Using Style As An Excuse
I’ve heard the problem of using style as an excuse quite a few times from professional artists. It seems to be one of their biggest pet peeves. When someone new to art, or perhaps not as well educated, is told about some problem with their art and they reply with “That’s my style, it’s not a problem with the art.”
Again, this relates to the fundamentals and needing to learn them. If you finish a piece, and your composition is off because your center of focus doesn’t have the eye drawn to it, or you’ve skewed your values or any other number of problems, and you state “That’s my style” you need to have a good explanation behind why you chose to break those rules.
And in the future, if you ask for a critique and fight the critique with that excuse, yet no explanation to back it up, fewer people will be willing to give you critiques.
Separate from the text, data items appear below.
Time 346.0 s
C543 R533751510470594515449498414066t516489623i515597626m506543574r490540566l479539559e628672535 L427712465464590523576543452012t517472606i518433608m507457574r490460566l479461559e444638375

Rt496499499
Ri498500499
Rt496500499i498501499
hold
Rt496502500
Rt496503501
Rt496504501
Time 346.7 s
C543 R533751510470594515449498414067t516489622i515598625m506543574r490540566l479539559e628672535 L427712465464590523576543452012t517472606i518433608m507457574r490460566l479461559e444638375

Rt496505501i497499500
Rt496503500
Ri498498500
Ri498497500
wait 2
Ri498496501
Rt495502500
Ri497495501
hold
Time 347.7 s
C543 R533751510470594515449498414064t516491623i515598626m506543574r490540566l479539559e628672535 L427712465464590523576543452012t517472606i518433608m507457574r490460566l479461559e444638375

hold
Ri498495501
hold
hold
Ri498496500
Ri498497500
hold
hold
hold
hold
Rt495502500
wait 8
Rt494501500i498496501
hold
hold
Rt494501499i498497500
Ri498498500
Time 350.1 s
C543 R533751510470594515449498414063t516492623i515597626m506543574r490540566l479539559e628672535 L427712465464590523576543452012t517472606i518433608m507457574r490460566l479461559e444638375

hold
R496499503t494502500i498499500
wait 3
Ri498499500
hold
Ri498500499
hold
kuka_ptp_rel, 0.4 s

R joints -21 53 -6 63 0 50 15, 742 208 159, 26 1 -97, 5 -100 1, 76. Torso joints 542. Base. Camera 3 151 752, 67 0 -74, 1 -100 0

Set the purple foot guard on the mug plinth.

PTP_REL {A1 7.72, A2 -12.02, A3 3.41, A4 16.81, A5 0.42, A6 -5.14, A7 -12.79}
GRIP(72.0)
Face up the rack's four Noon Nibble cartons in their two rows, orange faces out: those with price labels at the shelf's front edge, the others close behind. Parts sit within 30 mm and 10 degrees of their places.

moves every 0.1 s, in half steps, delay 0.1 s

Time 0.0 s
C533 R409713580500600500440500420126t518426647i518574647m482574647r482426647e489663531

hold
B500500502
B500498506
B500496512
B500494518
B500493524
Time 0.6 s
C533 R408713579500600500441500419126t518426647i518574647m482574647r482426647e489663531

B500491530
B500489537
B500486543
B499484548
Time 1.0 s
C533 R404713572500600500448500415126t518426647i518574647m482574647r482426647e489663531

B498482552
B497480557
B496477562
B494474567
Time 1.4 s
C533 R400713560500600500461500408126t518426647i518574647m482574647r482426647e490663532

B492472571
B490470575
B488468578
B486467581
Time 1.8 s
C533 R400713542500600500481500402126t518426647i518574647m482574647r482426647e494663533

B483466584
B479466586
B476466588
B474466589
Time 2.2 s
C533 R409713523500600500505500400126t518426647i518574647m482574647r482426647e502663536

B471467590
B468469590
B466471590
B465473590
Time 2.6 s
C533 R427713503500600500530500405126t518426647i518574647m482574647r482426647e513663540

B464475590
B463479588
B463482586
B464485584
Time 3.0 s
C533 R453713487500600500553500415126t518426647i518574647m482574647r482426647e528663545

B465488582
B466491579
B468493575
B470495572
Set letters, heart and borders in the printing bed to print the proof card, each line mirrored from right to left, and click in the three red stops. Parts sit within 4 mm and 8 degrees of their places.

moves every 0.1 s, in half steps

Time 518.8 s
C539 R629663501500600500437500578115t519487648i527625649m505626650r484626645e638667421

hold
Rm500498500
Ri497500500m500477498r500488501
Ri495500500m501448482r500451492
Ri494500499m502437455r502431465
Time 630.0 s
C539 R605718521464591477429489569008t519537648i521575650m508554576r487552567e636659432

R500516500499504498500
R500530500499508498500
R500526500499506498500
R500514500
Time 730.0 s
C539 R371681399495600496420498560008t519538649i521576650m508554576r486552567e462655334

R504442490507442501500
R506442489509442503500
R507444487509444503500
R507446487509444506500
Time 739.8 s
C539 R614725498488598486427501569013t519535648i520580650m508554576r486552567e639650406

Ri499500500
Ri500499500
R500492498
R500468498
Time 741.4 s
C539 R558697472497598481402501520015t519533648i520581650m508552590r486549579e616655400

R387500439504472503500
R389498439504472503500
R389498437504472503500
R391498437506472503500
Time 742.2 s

Your Style Can Set You Back Professionally
If you’ve read any of my other articles, you’ll notice I speak of goals quite frequently. Well, what if one of those goals is to go work for a major game developer as an artist? You’ve worked for years on developing your art, your style. You send out your portfolio and resume, but they reject you. You begin to notice something.
Your style has zero influences from the creative places you applied to.
I noticed a post on Twitter the other day from a concept artist that had worked in the game industry to this exact effect, so if you don’t believe me, believe them.
Your style getting in the way isn’t just valid for the game industry, either. Of course, there are going to be times when an art studio is looking for fresh blood to inject into their portfolio. Still, if a specific style is part of their brand, well, you’re not going to get into that place of work if you send them something completely different in most cases.
So, even I went about rambling on how to find your art style. Let’s wrap this up. There are three ways to find your art style: keep drawing, mimic other styles, or use reality to create your own. All three can have downsides, but using reality tends to be the method that will gain you the most long term for your style.
Don’t skip over learning the fundamentals and remember; at some point, if you go professional, you may need to mimic a style.